En tout cas, elle en était presque certaine.
Elle avait remonté la piste de la plume d’oiseau trouvée chez Dark : elle provenait d’un bouvreuil des Açores, le plus rare qui soit. Introuvable aux États-Unis, où son commerce était interdit. Il figurait également sur la liste des espèces menacées d’extinction.
Il n’y avait qu’une boutique dans toute la région connue pour vendre des bouvreuils ; Constance avait trouvé le nom du magasin de Woodland Hills – Le Névrotique des Exotiques – dans un forum sur Internet spécialisé dans les bouvreuils.
Naturellement, Le Névrotique des Exotiques ne clamait pas sur les toits qu’il vendait des espèces d’oiseaux en voie de disparition. Les trafiquants préféraient, comme le découvrit Constance, utiliser des noms de code. Tel que celui-ci : Bouvreuil de Californie, 1 100$.
Après sa visite à la boutique qui lui avait confirmé qu’on y vendait bien des « bouvreuils de Californie », Constance exposa sa théorie à Dark. Le nom de code était facile à déchiffrer pour les amateurs d’oiseaux.
CA était l’abréviation usitée pour l’État de Californie. Et, de CA à AC et Açores, il n’y avait qu’un pas, facile à franchir pour qui voulait se procurer illégalement un oiseau aussi rare que convoité.
Le tout était de savoir qui avait récemment acheté ce spécimen. Et s’il avait utilisé une carte de crédit.

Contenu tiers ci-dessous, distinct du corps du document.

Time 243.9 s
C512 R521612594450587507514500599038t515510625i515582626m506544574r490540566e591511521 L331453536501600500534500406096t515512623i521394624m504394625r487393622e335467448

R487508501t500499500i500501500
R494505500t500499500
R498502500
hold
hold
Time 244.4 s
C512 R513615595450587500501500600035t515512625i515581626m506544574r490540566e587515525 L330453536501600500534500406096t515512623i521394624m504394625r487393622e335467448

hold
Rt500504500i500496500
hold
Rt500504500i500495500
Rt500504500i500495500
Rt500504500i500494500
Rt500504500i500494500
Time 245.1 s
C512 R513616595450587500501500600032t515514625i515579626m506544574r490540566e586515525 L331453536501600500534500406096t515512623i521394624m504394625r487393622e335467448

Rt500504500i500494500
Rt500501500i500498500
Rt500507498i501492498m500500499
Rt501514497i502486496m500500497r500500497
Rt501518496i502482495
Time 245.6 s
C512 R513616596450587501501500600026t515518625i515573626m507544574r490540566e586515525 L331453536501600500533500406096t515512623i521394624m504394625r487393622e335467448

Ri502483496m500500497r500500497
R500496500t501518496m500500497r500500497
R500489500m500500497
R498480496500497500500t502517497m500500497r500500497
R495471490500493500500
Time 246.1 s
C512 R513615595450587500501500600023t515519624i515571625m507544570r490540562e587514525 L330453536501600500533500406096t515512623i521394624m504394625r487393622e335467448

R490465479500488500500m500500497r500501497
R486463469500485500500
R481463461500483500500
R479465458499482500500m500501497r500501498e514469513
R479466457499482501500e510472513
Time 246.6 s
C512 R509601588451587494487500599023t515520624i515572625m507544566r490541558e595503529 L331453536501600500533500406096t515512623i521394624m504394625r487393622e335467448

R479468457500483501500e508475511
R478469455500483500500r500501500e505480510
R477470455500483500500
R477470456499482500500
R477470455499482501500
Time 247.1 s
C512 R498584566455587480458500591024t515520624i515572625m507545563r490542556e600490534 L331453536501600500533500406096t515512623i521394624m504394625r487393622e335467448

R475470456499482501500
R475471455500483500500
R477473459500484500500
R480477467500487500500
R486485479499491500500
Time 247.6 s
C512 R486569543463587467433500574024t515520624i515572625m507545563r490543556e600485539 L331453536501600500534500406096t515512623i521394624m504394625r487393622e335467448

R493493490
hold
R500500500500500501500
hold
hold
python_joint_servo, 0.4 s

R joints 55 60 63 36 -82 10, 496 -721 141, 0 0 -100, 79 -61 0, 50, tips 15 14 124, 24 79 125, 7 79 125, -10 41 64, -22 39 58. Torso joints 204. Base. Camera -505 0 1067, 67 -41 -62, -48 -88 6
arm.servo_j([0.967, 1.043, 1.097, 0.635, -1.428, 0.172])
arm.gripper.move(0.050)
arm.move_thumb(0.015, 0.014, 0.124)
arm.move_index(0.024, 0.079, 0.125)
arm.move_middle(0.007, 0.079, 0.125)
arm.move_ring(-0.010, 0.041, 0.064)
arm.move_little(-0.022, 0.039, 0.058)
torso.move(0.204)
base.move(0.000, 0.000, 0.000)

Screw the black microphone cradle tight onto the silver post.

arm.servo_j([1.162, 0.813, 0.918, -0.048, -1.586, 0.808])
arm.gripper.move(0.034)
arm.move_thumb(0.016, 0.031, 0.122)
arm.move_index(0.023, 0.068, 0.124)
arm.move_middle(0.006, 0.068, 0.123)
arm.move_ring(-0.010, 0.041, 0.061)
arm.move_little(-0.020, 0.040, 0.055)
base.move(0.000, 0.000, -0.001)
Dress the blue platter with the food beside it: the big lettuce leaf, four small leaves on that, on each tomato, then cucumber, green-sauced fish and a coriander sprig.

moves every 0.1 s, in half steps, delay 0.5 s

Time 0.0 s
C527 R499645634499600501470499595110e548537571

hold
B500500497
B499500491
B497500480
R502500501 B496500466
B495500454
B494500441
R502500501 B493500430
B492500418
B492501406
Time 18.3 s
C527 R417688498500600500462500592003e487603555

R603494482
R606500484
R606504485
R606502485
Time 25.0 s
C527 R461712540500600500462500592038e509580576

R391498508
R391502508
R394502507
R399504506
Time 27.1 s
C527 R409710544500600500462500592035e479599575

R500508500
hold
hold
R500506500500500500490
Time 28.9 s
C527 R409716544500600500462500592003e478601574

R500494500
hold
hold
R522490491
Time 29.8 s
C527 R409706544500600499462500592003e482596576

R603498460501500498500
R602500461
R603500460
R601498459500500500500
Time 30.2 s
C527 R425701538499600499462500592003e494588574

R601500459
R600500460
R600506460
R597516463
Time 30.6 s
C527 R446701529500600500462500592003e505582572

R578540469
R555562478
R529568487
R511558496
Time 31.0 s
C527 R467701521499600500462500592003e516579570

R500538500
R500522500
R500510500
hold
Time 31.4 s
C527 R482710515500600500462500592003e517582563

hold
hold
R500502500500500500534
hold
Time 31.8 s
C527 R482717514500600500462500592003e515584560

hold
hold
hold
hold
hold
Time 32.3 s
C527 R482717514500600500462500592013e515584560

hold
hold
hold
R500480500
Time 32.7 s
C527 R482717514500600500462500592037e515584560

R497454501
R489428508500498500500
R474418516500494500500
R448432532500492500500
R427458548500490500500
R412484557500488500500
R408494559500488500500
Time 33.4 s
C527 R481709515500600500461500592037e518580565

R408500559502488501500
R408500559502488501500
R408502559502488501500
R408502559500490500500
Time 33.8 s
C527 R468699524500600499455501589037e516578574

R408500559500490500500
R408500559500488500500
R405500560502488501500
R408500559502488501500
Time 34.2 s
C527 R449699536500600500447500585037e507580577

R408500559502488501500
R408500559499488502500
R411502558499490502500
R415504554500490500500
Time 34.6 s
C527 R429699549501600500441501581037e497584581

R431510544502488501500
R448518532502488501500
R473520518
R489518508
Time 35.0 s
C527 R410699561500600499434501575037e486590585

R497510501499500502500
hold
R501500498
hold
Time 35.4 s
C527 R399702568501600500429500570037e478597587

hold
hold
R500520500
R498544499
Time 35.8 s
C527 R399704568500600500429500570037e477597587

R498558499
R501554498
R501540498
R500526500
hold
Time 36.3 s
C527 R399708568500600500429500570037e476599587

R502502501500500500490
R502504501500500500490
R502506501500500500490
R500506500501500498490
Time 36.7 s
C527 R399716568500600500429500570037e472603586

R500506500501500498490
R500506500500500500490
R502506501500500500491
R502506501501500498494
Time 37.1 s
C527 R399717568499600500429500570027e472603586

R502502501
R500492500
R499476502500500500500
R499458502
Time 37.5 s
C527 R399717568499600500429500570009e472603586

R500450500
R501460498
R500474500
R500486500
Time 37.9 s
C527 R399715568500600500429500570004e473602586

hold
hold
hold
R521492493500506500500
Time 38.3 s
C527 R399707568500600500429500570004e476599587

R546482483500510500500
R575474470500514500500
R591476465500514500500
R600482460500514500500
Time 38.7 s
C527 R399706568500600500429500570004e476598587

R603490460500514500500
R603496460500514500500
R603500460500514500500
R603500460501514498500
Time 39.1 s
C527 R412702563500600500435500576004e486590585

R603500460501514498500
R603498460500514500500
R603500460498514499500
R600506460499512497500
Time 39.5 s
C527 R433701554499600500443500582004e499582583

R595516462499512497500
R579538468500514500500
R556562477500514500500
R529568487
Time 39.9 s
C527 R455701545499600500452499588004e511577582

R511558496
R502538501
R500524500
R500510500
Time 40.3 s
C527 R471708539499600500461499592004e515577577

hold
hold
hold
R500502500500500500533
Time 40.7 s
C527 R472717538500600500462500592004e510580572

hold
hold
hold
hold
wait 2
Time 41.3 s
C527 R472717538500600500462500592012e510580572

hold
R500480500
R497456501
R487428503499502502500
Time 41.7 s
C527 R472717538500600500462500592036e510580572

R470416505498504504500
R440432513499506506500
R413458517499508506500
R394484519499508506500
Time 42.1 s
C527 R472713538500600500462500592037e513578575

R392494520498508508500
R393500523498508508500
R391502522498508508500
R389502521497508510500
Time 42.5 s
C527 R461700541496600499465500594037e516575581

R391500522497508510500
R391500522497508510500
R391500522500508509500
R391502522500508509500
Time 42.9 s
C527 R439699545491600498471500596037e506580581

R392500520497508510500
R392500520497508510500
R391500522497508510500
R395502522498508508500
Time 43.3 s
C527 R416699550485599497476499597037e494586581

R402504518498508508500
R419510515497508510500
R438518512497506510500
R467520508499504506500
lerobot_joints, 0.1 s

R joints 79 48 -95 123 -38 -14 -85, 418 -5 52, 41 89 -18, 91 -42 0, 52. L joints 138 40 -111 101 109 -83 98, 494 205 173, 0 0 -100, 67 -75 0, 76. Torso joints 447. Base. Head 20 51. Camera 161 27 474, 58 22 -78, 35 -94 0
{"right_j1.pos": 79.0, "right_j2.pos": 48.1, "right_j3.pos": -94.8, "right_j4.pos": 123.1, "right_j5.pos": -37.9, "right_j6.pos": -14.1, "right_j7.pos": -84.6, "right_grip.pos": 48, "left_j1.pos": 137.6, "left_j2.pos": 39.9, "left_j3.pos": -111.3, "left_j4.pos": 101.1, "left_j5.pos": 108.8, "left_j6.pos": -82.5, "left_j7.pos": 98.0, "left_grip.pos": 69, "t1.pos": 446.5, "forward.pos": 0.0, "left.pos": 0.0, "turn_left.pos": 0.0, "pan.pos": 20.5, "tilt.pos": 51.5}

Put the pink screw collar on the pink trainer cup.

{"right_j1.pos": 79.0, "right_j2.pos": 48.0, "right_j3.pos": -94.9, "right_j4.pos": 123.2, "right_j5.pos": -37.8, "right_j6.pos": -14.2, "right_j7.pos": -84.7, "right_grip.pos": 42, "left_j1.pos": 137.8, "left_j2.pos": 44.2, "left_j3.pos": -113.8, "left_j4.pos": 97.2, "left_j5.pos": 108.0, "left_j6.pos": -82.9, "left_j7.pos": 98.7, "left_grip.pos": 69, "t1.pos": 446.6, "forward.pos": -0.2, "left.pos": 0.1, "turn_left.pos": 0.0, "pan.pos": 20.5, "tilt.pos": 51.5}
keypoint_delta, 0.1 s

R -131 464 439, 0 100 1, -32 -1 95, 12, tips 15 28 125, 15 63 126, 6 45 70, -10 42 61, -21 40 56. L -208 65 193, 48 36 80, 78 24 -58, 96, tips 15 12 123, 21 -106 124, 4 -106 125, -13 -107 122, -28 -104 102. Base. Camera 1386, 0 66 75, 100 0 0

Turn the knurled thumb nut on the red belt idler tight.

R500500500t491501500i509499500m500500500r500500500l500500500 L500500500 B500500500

La DAS n’était pas censée être en mesure de se plonger dans les comptes des entreprises privées, encore moins sans mandat. Mais, depuis la promulgation du Patriot Act, il suffisait d’invoquer la raison d’État ou le soupçon de terrorisme pour passer outre l’autorité judiciaire, et Constance aimait profiter de temps en temps de ce flou.
Le personnel de la DAS comptait un expert en sécurité informatique, Ellis, particulièrement doué pour s’infiltrer dans les relevés de cartes bancaires. Dis-moi ce que tu achètes, je te dirai qui tu es. L’idéal pour profiler un suspect.
— Ellis ? demanda-t-elle.
— Constance, répondit-il d’une voix un peu tremblante.
Elle se rendit compte qu’elle était peut-être la seule femme à lui adresser la parole depuis des semaines.
— Je vais vous donner le nom d’une animalerie.
— Et je vais enfreindre la loi, acheva-t-il. Je sais, je sais. Allez-y.
Il tapa le nom sous sa dictée, et ils apprirent rapidement qu’un certain nombre de « bouvreuils d’Arizona » avaient été vendus au même client au cours des trois derniers mois.
— Vous voulez sûrement que je jette un œil à son compte pour obtenir son adresse ? demanda Ellis.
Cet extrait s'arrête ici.